为了改善WC基钢结硬质合金性能,以热力学计算为基础,探索Ni_3Al添加量对WC-Fe(Cr,Mo)钢结硬质合金组织与性能的影响。采用粉末冶金方法,以添加Ni_3Al预合金粉的方式添加Al,通过液相烧结制得不同Ni_3Al含量(0,0.5%,1.0%,1.4%,质量分数)的WC-50%(Fe-Ni-Al-Cr-Mo)合金样品。采用差示扫描量热分析(DSC)、X射线衍射仪(XRD)、扫描电子显微镜(SEM)和金相显微镜分别对合金的液相温度点、相组成和显微组织进行了检测分析,并讨论了合金物理力学性能和磁性能的变化规律。结果表明:粘结相主要由γ-α+β′三相构成,且随着Ni_3Al含量的增加,Ni元素可以稳定奥氏体,粘结相中γ-Fe含量增加,1250℃时,Fe-Ni-Al粘结相从液相中析出γ-Fe相的形核驱动力增大,使得粘结相的晶粒细化,粘结相中析出的Ni Al相增多;合金硬质相主要为WC和Fe_3W_3C,WC沿晶界偏聚;γ-Fe含量增多,固溶了更多C元素,使Fe_3W_3C的含量随Ni_3Al含量增加而减少;WC晶粒细化,分布更为弥散。在上述因素共同影响下,合金密度略有降低,粘结相的磁饱和强度下降,矫顽磁力上升;硬度上升,抗弯强度先下降后上升,并在添加Ni_3Al含量为1.4%时,硬度和抗弯强度达到最大值。

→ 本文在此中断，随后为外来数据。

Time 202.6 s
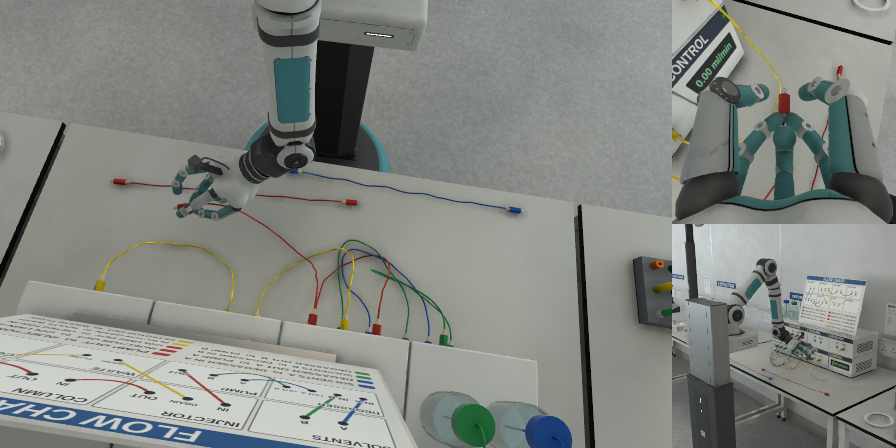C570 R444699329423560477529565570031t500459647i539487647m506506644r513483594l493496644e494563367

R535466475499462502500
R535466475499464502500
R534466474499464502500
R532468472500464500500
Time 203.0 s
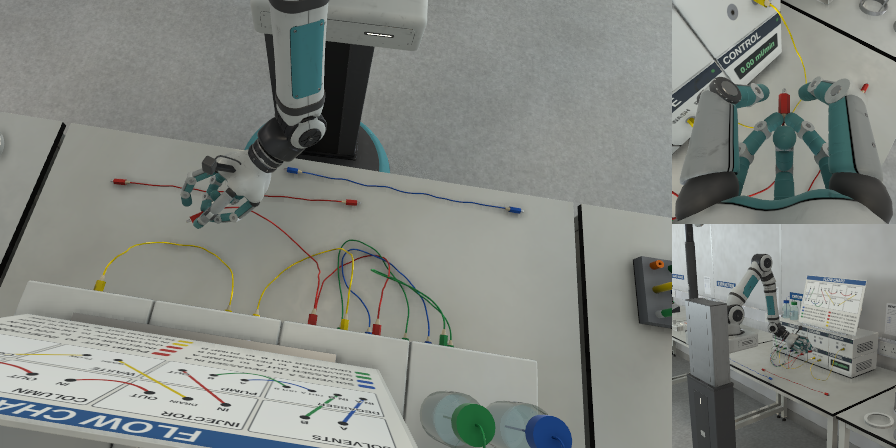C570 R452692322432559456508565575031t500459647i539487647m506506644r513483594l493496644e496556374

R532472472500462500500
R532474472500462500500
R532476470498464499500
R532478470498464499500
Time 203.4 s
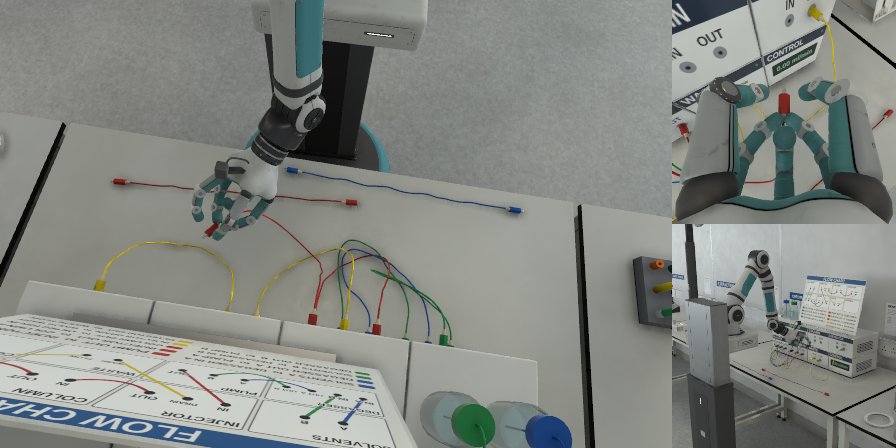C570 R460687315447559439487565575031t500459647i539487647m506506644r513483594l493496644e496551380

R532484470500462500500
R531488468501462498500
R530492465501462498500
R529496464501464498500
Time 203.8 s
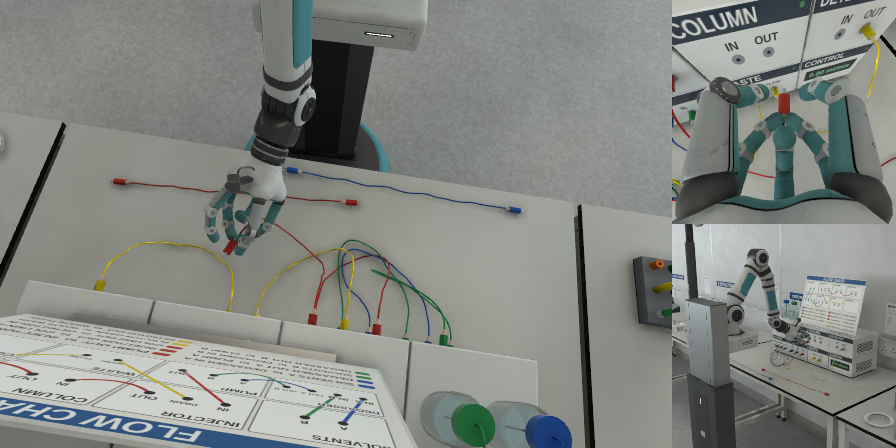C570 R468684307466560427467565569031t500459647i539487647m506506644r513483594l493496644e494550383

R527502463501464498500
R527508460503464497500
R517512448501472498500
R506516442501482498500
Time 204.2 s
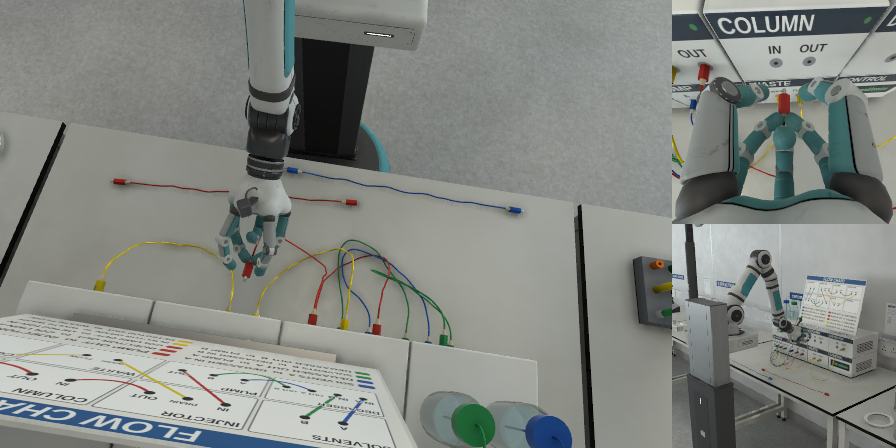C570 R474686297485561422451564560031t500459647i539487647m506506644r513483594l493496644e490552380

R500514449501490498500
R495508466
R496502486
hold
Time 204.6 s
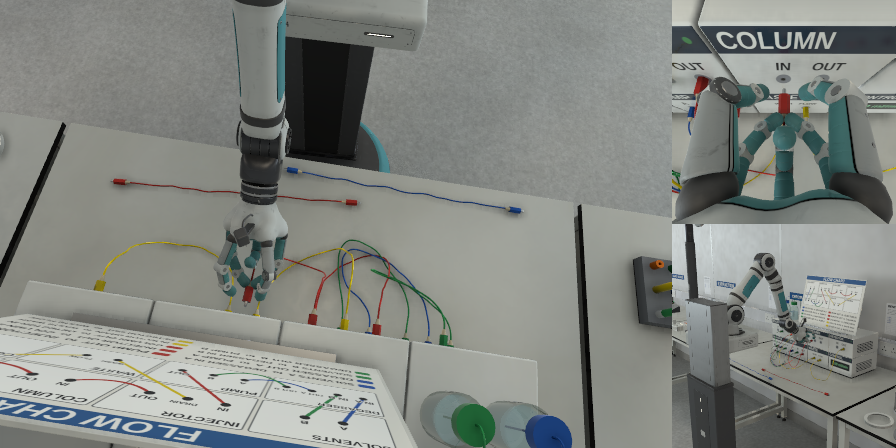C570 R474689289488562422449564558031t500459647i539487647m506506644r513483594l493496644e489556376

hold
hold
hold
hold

In order to improve the performance of WC based steel bonded carbide, the effects of Ni3Al content on microstructure and properties of WC-Fe（Cr, Mo） steel bonded carbide were explored based on thermodynamic calculation. The alloys with different Ni3Al contents （0, 0.5%, 1.0%, 1.4%, mass fraction） were prepared by liquid phase sintering method through adding Al with the form of Ni3Al prealloyed powders. The liquidus temperature, phase composition and microstructure of alloys were analyzed by the differential scanning calorimetry （DSC）, X-ray diffractometer （XRD）, scanning electron microscope （SEM） and metalloscope, respectively. The effects of Ni3Al content on the mechanical and magnetic properties of alloys were investigated. The results show that, with the increase of Ni3Al content, γ-Fe content increase, due to the improved stabilities of austenite through the solution of Ni element. The driving force for the nucleation of the γ-binder precipitating from liquid phase at 1250 ℃ increases, which refines the grains, NiAl precipitation in the binder phase increases. The hard phases are mainly WC and Fe3W3C, with the increase of Ni3Al content, more C element dissolves in γ-Fe binder phase, which leads to a less precipitation of Fe3W3C, refined WC grains are distributed more dispersedly. Above all, with the increase of Ni3Al content, the density of alloys decreases slightly. The magnetic saturation of binder phase decreases while coercive force increases. The hardness of alloys raises while the transverse rupture strength of alloys first decreases, then increases. Both the hardness and transverse rupture strength reach maximum value when the Ni3Al content is 1.4%.